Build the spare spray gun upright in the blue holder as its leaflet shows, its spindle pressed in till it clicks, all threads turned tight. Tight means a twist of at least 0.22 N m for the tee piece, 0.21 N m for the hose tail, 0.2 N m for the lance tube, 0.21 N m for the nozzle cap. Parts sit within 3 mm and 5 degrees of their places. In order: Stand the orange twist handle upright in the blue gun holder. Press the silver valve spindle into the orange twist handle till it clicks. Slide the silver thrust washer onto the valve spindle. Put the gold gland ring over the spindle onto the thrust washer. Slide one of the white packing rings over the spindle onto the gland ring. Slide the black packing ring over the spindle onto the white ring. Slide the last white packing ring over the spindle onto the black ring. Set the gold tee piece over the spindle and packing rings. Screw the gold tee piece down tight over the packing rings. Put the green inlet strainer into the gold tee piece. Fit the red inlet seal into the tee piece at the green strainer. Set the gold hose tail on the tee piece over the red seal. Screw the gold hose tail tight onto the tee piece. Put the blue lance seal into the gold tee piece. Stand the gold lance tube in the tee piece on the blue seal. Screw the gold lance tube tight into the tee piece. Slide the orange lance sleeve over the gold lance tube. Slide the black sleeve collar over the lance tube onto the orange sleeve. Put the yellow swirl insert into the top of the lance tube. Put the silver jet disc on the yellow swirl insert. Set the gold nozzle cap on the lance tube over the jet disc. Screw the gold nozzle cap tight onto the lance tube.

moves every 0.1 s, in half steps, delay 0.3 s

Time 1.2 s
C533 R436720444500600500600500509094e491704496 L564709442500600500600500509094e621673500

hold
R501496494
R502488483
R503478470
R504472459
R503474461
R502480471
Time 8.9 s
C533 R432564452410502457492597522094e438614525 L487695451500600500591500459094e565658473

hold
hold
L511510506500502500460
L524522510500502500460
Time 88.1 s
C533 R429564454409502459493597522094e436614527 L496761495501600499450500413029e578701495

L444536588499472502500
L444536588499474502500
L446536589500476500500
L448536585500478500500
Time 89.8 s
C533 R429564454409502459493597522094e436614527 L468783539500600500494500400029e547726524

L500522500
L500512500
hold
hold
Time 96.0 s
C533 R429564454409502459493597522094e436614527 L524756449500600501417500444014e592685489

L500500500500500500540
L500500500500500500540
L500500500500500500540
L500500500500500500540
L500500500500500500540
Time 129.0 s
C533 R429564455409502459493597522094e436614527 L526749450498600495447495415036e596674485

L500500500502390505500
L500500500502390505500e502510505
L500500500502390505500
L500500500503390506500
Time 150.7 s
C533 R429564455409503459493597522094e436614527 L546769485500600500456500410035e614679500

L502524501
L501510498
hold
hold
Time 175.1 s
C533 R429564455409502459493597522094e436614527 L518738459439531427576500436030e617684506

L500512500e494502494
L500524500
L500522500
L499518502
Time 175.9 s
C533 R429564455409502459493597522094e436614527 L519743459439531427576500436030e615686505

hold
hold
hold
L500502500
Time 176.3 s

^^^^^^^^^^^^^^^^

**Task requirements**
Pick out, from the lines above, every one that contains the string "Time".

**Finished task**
Time 1.2 s
Time 8.9 s
Time 88.1 s
Time 89.8 s
Time 96.0 s
Time 129.0 s
Time 150.7 s
Time 175.1 s
Time 175.9 s
Time 176.3 s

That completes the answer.